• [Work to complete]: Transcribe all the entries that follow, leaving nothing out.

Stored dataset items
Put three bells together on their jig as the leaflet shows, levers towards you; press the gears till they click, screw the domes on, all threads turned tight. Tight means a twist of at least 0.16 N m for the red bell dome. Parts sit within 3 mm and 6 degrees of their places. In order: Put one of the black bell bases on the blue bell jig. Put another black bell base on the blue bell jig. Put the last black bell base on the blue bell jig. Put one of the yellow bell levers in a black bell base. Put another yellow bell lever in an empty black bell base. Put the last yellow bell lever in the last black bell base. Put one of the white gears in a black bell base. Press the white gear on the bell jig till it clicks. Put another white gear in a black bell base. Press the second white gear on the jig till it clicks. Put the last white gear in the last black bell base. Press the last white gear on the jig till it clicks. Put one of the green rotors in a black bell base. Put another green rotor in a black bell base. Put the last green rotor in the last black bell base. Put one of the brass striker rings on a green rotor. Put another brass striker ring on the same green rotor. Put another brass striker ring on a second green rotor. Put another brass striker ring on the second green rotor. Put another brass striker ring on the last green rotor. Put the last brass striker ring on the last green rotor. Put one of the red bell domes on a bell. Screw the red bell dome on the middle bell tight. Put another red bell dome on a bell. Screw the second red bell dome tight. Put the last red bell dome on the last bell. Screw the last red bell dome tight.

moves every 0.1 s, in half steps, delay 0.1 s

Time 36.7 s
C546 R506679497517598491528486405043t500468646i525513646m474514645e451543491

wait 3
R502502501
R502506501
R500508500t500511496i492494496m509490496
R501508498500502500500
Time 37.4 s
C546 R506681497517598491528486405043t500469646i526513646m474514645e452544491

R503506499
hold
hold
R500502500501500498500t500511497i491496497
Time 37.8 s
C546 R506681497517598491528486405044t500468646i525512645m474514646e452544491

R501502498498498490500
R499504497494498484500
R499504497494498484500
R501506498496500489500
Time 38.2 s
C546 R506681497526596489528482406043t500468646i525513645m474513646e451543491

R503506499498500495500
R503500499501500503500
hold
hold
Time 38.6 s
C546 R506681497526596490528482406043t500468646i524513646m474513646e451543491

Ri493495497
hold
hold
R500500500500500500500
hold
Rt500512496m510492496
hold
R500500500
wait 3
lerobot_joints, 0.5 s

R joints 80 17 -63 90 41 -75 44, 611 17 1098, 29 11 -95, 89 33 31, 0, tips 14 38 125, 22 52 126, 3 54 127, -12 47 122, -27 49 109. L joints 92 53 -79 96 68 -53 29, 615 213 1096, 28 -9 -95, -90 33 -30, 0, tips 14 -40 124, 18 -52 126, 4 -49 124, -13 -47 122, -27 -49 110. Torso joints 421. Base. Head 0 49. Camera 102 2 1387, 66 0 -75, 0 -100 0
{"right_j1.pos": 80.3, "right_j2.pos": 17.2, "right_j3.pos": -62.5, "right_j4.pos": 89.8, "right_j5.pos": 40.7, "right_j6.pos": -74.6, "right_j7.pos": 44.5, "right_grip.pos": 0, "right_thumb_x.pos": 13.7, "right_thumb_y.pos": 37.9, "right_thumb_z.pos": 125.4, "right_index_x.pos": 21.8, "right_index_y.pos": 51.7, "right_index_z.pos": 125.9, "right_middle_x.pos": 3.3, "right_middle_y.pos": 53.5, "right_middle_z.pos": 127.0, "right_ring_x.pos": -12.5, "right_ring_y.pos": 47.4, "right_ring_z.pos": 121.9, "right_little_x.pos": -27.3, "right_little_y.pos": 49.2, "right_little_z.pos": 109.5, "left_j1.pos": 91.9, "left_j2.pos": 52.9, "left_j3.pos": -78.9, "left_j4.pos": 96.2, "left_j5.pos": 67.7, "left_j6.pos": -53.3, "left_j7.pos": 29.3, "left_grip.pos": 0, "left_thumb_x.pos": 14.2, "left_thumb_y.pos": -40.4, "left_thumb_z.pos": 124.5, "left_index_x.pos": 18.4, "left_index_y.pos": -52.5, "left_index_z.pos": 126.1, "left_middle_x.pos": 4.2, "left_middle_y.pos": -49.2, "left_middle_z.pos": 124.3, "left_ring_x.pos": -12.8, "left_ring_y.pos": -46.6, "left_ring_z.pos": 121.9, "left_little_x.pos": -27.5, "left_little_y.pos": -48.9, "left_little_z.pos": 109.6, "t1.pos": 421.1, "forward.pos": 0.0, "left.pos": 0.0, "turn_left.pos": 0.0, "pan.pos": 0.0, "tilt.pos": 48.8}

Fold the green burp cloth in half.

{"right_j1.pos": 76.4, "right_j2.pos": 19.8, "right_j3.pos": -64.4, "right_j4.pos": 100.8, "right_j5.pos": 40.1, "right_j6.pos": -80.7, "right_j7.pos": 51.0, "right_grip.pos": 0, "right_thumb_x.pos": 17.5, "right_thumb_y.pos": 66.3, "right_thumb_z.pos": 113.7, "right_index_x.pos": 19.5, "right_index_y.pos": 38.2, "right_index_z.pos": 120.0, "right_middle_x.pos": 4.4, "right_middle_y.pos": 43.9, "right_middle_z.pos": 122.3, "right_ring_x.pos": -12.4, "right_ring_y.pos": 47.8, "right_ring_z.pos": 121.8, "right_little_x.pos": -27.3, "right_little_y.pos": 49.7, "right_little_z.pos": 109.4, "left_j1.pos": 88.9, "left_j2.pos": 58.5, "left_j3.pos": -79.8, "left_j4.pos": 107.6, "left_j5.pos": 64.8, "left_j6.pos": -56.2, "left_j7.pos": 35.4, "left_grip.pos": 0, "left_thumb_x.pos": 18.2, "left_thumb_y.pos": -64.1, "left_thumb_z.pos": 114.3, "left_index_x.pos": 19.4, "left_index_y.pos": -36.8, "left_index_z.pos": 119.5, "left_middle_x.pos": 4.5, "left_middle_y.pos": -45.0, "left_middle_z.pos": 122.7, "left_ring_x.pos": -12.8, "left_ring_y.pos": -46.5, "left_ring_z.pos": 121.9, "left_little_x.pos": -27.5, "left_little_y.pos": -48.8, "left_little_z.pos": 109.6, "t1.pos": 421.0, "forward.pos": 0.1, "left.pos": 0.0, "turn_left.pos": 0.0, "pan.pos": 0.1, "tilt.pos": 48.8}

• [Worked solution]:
Put three bells together on their jig as the leaflet shows, levers towards you; press the gears till they click, screw the domes on, all threads turned tight. Tight means a twist of at least 0.16 N m for the red bell dome. Parts sit within 3 mm and 6 degrees of their places. In order: Put one of the black bell bases on the blue bell jig. Put another black bell base on the blue bell jig. Put the last black bell base on the blue bell jig. Put one of the yellow bell levers in a black bell base. Put another yellow bell lever in an empty black bell base. Put the last yellow bell lever in the last black bell base. Put one of the white gears in a black bell base. Press the white gear on the bell jig till it clicks. Put another white gear in a black bell base. Press the second white gear on the jig till it clicks. Put the last white gear in the last black bell base. Press the last white gear on the jig till it clicks. Put one of the green rotors in a black bell base. Put another green rotor in a black bell base. Put the last green rotor in the last black bell base. Put one of the brass striker rings on a green rotor. Put another brass striker ring on the same green rotor. Put another brass striker ring on a second green rotor. Put another brass striker ring on the second green rotor. Put another brass striker ring on the last green rotor. Put the last brass striker ring on the last green rotor. Put one of the red bell domes on a bell. Screw the red bell dome on the middle bell tight. Put another red bell dome on a bell. Screw the second red bell dome tight. Put the last red bell dome on the last bell. Screw the last red bell dome tight.

moves every 0.1 s, in half steps, delay 0.1 s

Time 36.7 s
C546 R506679497517598491528486405043t500468646i525513646m474514645e451543491

wait 3
R502502501
R502506501
R500508500t500511496i492494496m509490496
R501508498500502500500
Time 37.4 s
C546 R506681497517598491528486405043t500469646i526513646m474514645e452544491

R503506499
hold
hold
R500502500501500498500t500511497i491496497
Time 37.8 s
C546 R506681497517598491528486405044t500468646i525512645m474514646e452544491

R501502498498498490500
R499504497494498484500
R499504497494498484500
R501506498496500489500
Time 38.2 s
C546 R506681497526596489528482406043t500468646i525513645m474513646e451543491

R503506499498500495500
R503500499501500503500
hold
hold
Time 38.6 s
C546 R506681497526596490528482406043t500468646i524513646m474513646e451543491

Ri493495497
hold
hold
R500500500500500500500
hold
Rt500512496m510492496
hold
R500500500
wait 3
lerobot_joints, 0.5 s

R joints 80 17 -63 90 41 -75 44, 611 17 1098, 29 11 -95, 89 33 31, 0, tips 14 38 125, 22 52 126, 3 54 127, -12 47 122, -27 49 109. L joints 92 53 -79 96 68 -53 29, 615 213 1096, 28 -9 -95, -90 33 -30, 0, tips 14 -40 124, 18 -52 126, 4 -49 124, -13 -47 122, -27 -49 110. Torso joints 421. Base. Head 0 49. Camera 102 2 1387, 66 0 -75, 0 -100 0
{"right_j1.pos": 80.3, "right_j2.pos": 17.2, "right_j3.pos": -62.5, "right_j4.pos": 89.8, "right_j5.pos": 40.7, "right_j6.pos": -74.6, "right_j7.pos": 44.5, "right_grip.pos": 0, "right_thumb_x.pos": 13.7, "right_thumb_y.pos": 37.9, "right_thumb_z.pos": 125.4, "right_index_x.pos": 21.8, "right_index_y.pos": 51.7, "right_index_z.pos": 125.9, "right_middle_x.pos": 3.3, "right_middle_y.pos": 53.5, "right_middle_z.pos": 127.0, "right_ring_x.pos": -12.5, "right_ring_y.pos": 47.4, "right_ring_z.pos": 121.9, "right_little_x.pos": -27.3, "right_little_y.pos": 49.2, "right_little_z.pos": 109.5, "left_j1.pos": 91.9, "left_j2.pos": 52.9, "left_j3.pos": -78.9, "left_j4.pos": 96.2, "left_j5.pos": 67.7, "left_j6.pos": -53.3, "left_j7.pos": 29.3, "left_grip.pos": 0, "left_thumb_x.pos": 14.2, "left_thumb_y.pos": -40.4, "left_thumb_z.pos": 124.5, "left_index_x.pos": 18.4, "left_index_y.pos": -52.5, "left_index_z.pos": 126.1, "left_middle_x.pos": 4.2, "left_middle_y.pos": -49.2, "left_middle_z.pos": 124.3, "left_ring_x.pos": -12.8, "left_ring_y.pos": -46.6, "left_ring_z.pos": 121.9, "left_little_x.pos": -27.5, "left_little_y.pos": -48.9, "left_little_z.pos": 109.6, "t1.pos": 421.1, "forward.pos": 0.0, "left.pos": 0.0, "turn_left.pos": 0.0, "pan.pos": 0.0, "tilt.pos": 48.8}

Fold the green burp cloth in half.

{"right_j1.pos": 76.4, "right_j2.pos": 19.8, "right_j3.pos": -64.4, "right_j4.pos": 100.8, "right_j5.pos": 40.1, "right_j6.pos": -80.7, "right_j7.pos": 51.0, "right_grip.pos": 0, "right_thumb_x.pos": 17.5, "right_thumb_y.pos": 66.3, "right_thumb_z.pos": 113.7, "right_index_x.pos": 19.5, "right_index_y.pos": 38.2, "right_index_z.pos": 120.0, "right_middle_x.pos": 4.4, "right_middle_y.pos": 43.9, "right_middle_z.pos": 122.3, "right_ring_x.pos": -12.4, "right_ring_y.pos": 47.8, "right_ring_z.pos": 121.8, "right_little_x.pos": -27.3, "right_little_y.pos": 49.7, "right_little_z.pos": 109.4, "left_j1.pos": 88.9, "left_j2.pos": 58.5, "left_j3.pos": -79.8, "left_j4.pos": 107.6, "left_j5.pos": 64.8, "left_j6.pos": -56.2, "left_j7.pos": 35.4, "left_grip.pos": 0, "left_thumb_x.pos": 18.2, "left_thumb_y.pos": -64.1, "left_thumb_z.pos": 114.3, "left_index_x.pos": 19.4, "left_index_y.pos": -36.8, "left_index_z.pos": 119.5, "left_middle_x.pos": 4.5, "left_middle_y.pos": -45.0, "left_middle_z.pos": 122.7, "left_ring_x.pos": -12.8, "left_ring_y.pos": -46.5, "left_ring_z.pos": 121.9, "left_little_x.pos": -27.5, "left_little_y.pos": -48.8, "left_little_z.pos": 109.6, "t1.pos": 421.0, "forward.pos": 0.1, "left.pos": 0.0, "turn_left.pos": 0.0, "pan.pos": 0.1, "tilt.pos": 48.8}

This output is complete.